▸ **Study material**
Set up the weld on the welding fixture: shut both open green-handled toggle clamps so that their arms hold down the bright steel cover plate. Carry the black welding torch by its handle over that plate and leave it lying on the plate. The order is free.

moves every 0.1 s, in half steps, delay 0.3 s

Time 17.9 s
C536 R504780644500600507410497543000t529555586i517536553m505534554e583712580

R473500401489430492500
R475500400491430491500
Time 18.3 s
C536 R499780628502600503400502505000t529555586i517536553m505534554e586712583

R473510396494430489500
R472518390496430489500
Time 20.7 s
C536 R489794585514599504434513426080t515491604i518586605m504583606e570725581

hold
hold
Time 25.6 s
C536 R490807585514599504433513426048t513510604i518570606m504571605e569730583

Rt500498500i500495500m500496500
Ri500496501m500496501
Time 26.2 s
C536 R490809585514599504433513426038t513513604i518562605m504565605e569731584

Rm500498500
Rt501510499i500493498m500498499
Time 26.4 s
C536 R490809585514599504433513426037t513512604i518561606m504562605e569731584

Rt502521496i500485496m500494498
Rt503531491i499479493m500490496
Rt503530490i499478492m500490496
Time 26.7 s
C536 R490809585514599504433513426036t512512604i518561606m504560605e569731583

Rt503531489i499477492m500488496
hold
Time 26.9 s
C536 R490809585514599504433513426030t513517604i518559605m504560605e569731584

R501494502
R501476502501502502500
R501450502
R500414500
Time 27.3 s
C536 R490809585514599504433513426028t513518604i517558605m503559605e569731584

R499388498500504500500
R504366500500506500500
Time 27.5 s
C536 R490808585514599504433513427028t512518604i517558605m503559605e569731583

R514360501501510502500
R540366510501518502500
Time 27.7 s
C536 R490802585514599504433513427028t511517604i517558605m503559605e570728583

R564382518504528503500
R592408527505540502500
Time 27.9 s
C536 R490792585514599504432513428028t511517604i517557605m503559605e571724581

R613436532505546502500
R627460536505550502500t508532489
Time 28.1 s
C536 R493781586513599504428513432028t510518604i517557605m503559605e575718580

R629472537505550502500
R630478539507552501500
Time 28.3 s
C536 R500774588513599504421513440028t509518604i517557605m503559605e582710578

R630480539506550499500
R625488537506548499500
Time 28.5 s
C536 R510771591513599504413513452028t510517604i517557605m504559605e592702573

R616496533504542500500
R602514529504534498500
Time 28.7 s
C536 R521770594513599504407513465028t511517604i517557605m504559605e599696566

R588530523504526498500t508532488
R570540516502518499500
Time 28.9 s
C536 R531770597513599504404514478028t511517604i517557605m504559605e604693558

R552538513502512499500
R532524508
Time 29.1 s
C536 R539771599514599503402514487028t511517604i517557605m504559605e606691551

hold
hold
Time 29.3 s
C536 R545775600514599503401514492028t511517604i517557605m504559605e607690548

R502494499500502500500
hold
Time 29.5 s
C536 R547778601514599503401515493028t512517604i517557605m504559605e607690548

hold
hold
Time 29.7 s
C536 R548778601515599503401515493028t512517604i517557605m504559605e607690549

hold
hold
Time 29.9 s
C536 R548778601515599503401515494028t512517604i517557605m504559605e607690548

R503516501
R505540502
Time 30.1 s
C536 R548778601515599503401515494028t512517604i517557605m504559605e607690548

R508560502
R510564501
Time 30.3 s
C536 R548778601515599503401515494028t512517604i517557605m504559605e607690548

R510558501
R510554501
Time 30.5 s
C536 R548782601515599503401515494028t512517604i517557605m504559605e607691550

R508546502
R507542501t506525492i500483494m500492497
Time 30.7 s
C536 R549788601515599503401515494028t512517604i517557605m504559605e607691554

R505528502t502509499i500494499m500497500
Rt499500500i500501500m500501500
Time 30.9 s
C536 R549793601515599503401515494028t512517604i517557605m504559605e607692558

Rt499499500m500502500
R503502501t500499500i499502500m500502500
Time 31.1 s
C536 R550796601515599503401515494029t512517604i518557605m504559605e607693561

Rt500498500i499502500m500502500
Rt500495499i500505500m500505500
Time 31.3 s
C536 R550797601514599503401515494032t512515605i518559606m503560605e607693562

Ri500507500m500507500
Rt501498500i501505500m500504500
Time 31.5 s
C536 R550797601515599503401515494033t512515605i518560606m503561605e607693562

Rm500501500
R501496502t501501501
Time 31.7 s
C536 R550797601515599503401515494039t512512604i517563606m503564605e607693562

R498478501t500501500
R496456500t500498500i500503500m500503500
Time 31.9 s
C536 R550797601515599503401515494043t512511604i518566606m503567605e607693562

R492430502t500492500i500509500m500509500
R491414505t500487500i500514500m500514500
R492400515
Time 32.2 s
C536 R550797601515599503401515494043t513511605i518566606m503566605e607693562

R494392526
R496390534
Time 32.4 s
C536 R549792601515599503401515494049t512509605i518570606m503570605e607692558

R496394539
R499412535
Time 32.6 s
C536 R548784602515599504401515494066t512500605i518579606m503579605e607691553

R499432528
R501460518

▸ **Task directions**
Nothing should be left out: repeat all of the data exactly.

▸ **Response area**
Set up the weld on the welding fixture: shut both open green-handled toggle clamps so that their arms hold down the bright steel cover plate. Carry the black welding torch by its handle over that plate and leave it lying on the plate. The order is free.

moves every 0.1 s, in half steps, delay 0.3 s

Time 17.9 s
C536 R504780644500600507410497543000t529555586i517536553m505534554e583712580

R473500401489430492500
R475500400491430491500
Time 18.3 s
C536 R499780628502600503400502505000t529555586i517536553m505534554e586712583

R473510396494430489500
R472518390496430489500
Time 20.7 s
C536 R489794585514599504434513426080t515491604i518586605m504583606e570725581

hold
hold
Time 25.6 s
C536 R490807585514599504433513426048t513510604i518570606m504571605e569730583

Rt500498500i500495500m500496500
Ri500496501m500496501
Time 26.2 s
C536 R490809585514599504433513426038t513513604i518562605m504565605e569731584

Rm500498500
Rt501510499i500493498m500498499
Time 26.4 s
C536 R490809585514599504433513426037t513512604i518561606m504562605e569731584

Rt502521496i500485496m500494498
Rt503531491i499479493m500490496
Rt503530490i499478492m500490496
Time 26.7 s
C536 R490809585514599504433513426036t512512604i518561606m504560605e569731583

Rt503531489i499477492m500488496
hold
Time 26.9 s
C536 R490809585514599504433513426030t513517604i518559605m504560605e569731584

R501494502
R501476502501502502500
R501450502
R500414500
Time 27.3 s
C536 R490809585514599504433513426028t513518604i517558605m503559605e569731584

R499388498500504500500
R504366500500506500500
Time 27.5 s
C536 R490808585514599504433513427028t512518604i517558605m503559605e569731583

R514360501501510502500
R540366510501518502500
Time 27.7 s
C536 R490802585514599504433513427028t511517604i517558605m503559605e570728583

R564382518504528503500
R592408527505540502500
Time 27.9 s
C536 R490792585514599504432513428028t511517604i517557605m503559605e571724581

R613436532505546502500
R627460536505550502500t508532489
Time 28.1 s
C536 R493781586513599504428513432028t510518604i517557605m503559605e575718580

R629472537505550502500
R630478539507552501500
Time 28.3 s
C536 R500774588513599504421513440028t509518604i517557605m503559605e582710578

R630480539506550499500
R625488537506548499500
Time 28.5 s
C536 R510771591513599504413513452028t510517604i517557605m504559605e592702573

R616496533504542500500
R602514529504534498500
Time 28.7 s
C536 R521770594513599504407513465028t511517604i517557605m504559605e599696566

R588530523504526498500t508532488
R570540516502518499500
Time 28.9 s
C536 R531770597513599504404514478028t511517604i517557605m504559605e604693558

R552538513502512499500
R532524508
Time 29.1 s
C536 R539771599514599503402514487028t511517604i517557605m504559605e606691551

hold
hold
Time 29.3 s
C536 R545775600514599503401514492028t511517604i517557605m504559605e607690548

R502494499500502500500
hold
Time 29.5 s
C536 R547778601514599503401515493028t512517604i517557605m504559605e607690548

hold
hold
Time 29.7 s
C536 R548778601515599503401515493028t512517604i517557605m504559605e607690549

hold
hold
Time 29.9 s
C536 R548778601515599503401515494028t512517604i517557605m504559605e607690548

R503516501
R505540502
Time 30.1 s
C536 R548778601515599503401515494028t512517604i517557605m504559605e607690548

R508560502
R510564501
Time 30.3 s
C536 R548778601515599503401515494028t512517604i517557605m504559605e607690548

R510558501
R510554501
Time 30.5 s
C536 R548782601515599503401515494028t512517604i517557605m504559605e607691550

R508546502
R507542501t506525492i500483494m500492497
Time 30.7 s
C536 R549788601515599503401515494028t512517604i517557605m504559605e607691554

R505528502t502509499i500494499m500497500
Rt499500500i500501500m500501500
Time 30.9 s
C536 R549793601515599503401515494028t512517604i517557605m504559605e607692558

Rt499499500m500502500
R503502501t500499500i499502500m500502500
Time 31.1 s
C536 R550796601515599503401515494029t512517604i518557605m504559605e607693561

Rt500498500i499502500m500502500
Rt500495499i500505500m500505500
Time 31.3 s
C536 R550797601514599503401515494032t512515605i518559606m503560605e607693562

Ri500507500m500507500
Rt501498500i501505500m500504500
Time 31.5 s
C536 R550797601515599503401515494033t512515605i518560606m503561605e607693562

Rm500501500
R501496502t501501501
Time 31.7 s
C536 R550797601515599503401515494039t512512604i517563606m503564605e607693562

R498478501t500501500
R496456500t500498500i500503500m500503500
Time 31.9 s
C536 R550797601515599503401515494043t512511604i518566606m503567605e607693562

R492430502t500492500i500509500m500509500
R491414505t500487500i500514500m500514500
R492400515
Time 32.2 s
C536 R550797601515599503401515494043t513511605i518566606m503566605e607693562

R494392526
R496390534
Time 32.4 s
C536 R549792601515599503401515494049t512509605i518570606m503570605e607692558

R496394539
R499412535
Time 32.6 s
C536 R548784602515599504401515494066t512500605i518579606m503579605e607691553

R499432528
R501460518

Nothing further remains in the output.